Store this text in a file flash2.ld and link with -T flash2.ld. This will locate in the order text-progmem2-data where text refers to "ordinary" code (startup-code, vector table, functions, progmem, jump-tables, etc.) and data refers to the data from which the startup-code initialized non-zero objects in static storage. If you want the order to be text-data-progmem2 instead, then you would use INSERT AFTER .data in the snippet above.

Inline Assembly

For introductions and tutorials on inline assembly, see

GCC: How to Use Inline Assembly Language in C Code
AVR-LibC: Inline Assembler Cookbook
Roboternetz: Inine-Assembler in avr-gcc (Deutsch)
Mikrocontroller.net: Assembler und Inline-Assembler (Deutsch)

Constraint Modifiers

Modifier	Meaning
=	An output operand, like in "=r". Without &, the operand may overlap with input operands.
&	An output operand that may not overlap with any input operand, like in "=&r". Referred to as "early-clobber".
+	An output operand that is also an input operand, like in "+r".

Constraints

Constraint	Register	Range
a	Simple upper registers that support FMUL	R16...R23
b	Base registers Y and Z	R28...R31
d	Upper registers that support LDI, ORI, etc.	R16...R31
e	Pointer registers X, Y, and Z	R26...R31
l	Lower registers, empty on Reduced Tiny	R2...R15
r	General purpose registers	R2...R31
w	Registers for ADIW and SBIW	R24...R31
x	X register	R26...R27
y	Y register	R28...R29
z	Z register	R30...R31

Constraint	Constant	Range
n	Compile-time constant
s	Symbolic operand known at link-time	Address of a function or static variable
i	Immediate operand known at link-time	Same as "sn"
I	Unsigned 6-bit integer constant	0...63
J	Negative 6-bit integer constant	−63...0
M	Unsigned 8-bit integer constant	0...255
E	32-bit IEEE floating-point constant
F	64-bit IEEE floating-point constant
Ynn	Fixed-point or integer constant

Constraint	Explanation
m	Memory
X	Matches anything
0...9	Matches respective operand number

Specifying more than one constraint, like in "az", specifies the union of all mentioned constraints.

Print Operand Modifiers

Modifier	Number ofArguments	Explanation	SuitableConstraints
%a0	1	Print pointer register as address X, Y or Z, like in "LD r0, %a0+"	x, y, z, b, e
%i0	1	Print compile-time RAM address as I/O address, like in "OUT %i0, r0" with argument "n"(&RAMPZ)	n
%n0	1	Print the negative of a compile-time constant	n
%r0	1	Print the register number of a register, like in "CLR %r0+7" for the MSB of a 64-bit register	reg
%x0	1	Print a function name without gs() modifier, like in "%~CALL %x0" with argument "s"(main)	s
%A0	1	Add 0 to the register number (no effect)	reg
%B0	1	Add 1 to the register number	reg
%C0	1	Add 2 to the register number	reg
%D0	1	Add 3 to the register number	reg
%T0%t1	2	Print the register that holds bit number %1 of register %0	reg + n
%T0%T1	2	Print operands suitable for BLD/BST, like in "BST %T0%T1", including the required ,	reg + n

Special Sequences

Squence	Meaning
%~	"" or "r": "%~call" yields "call" on devices with CALL, and "rcall" on devices without CALL
%!	"" or "e": "%!icall" yields "eicall" on devices with EICALL, and "icall" on devices without EICALL
%=	A number that's unique for this inline assembly snip and the compilation unit. Used to compose unique local labels
%%	Insert a %, provided the inline asm has arguments
\n	Insert a line break
\t	Insert a TAB
\"	Insert a "
\\	Insert a \
$	Logical line separator, like in "LDI %A0,1 $ LDI %B0,2"
__zero_reg__	The register containing zero, see section Register Layout
__tmp_reg__	The scratch register, see section Register Layout

Moreover, the following I/O addresses are defined provided the device supports the respective SFR: __SREG__, __SP_L__, __SP_H__, __CCP__, __RAMPX__, __RAMPY__, __RAMPZ__, __RAMPD__.
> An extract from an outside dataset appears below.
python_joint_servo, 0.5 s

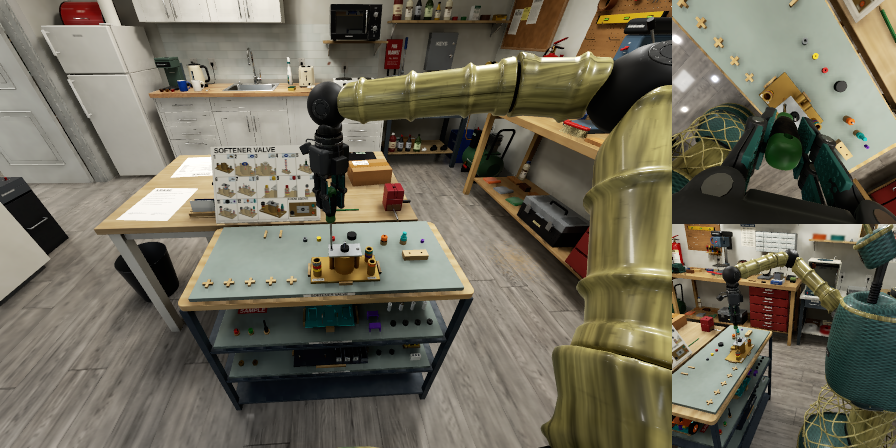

Assembly Operand Modifiers

Modifier	Explanation	Purpose
lo8()	1st Byte of a link-time constant, bits 0...7	Getting partsof a byte-address
hi8()	2nd Byte of a link-time constant, bits 8...15
hlo8()	3rd Byte of a link-time constant, bits 16...23
hhi8()	4th Byte of a link-time constant, bits 24...31
hh8()	Same like hlo8
pm_lo8()	1st Byte of a link-time constant divided by 2, bits 1...8	Getting partsof a word-address
pm_hi8()	2nd Byte of a link-time constant divided by 2, bits 9...16
pm_hh8()	3rd Byte of a link-time constant divided by 2, bits 17...24
pm()	Link-time constant divided by 2 in order to get a program memory (word) address, like in lo8(pm(main)).	word-address
gs()	Function address divided by 2 in order to get a (word) addresses, like in lo8(gs(main)). Generate stub (trampoline) as needed. This is needed when computing the address of a function on devices with more than 128KiB of program memory that's supposed to be used in EICALL. For rationale, see GCC documentation. On devices with less program memory, gs() behaves like pm().	function address for [E]ICALL

When the argument of a modifier is not computable at assembler-time, the assembler has to encode the expression in an abstract form using relocs. Consequence is that only a very limited number of argument expressions is supported when they are not computable at assembler-time.

Using avr-gcc

Locating .rodata in Flash for AVR64* and AVR128* Devices

See Application Note avr-gcc: Locate .rodata in Flash for AVR Devices like AVR64 and AVR128

Supporting "unsupported" Devices

avr-gcc v5 and newer

In contrast to older versions of the compiler that support -mmcu= natively, avr-gcc v5+ comes with a bunch of spec files in ./lib/gcc/avr//device-specs. These files are generated when the compiler is built and are part of each distribution since then. Spec files specify substitution and transformation rules for command line options for the compiler proper and for subprograms like assembler and linker.

Adding support for a new device consists in writing a new spec file for that device and supply it by means of

avr-gcc -mmcu= -B ...

where is a directory containing a folder named device-specs which contains a file named specs-. As a blue print, start with an already existing spec file for a device as closely related to as possible. Also read the comments in that spec file.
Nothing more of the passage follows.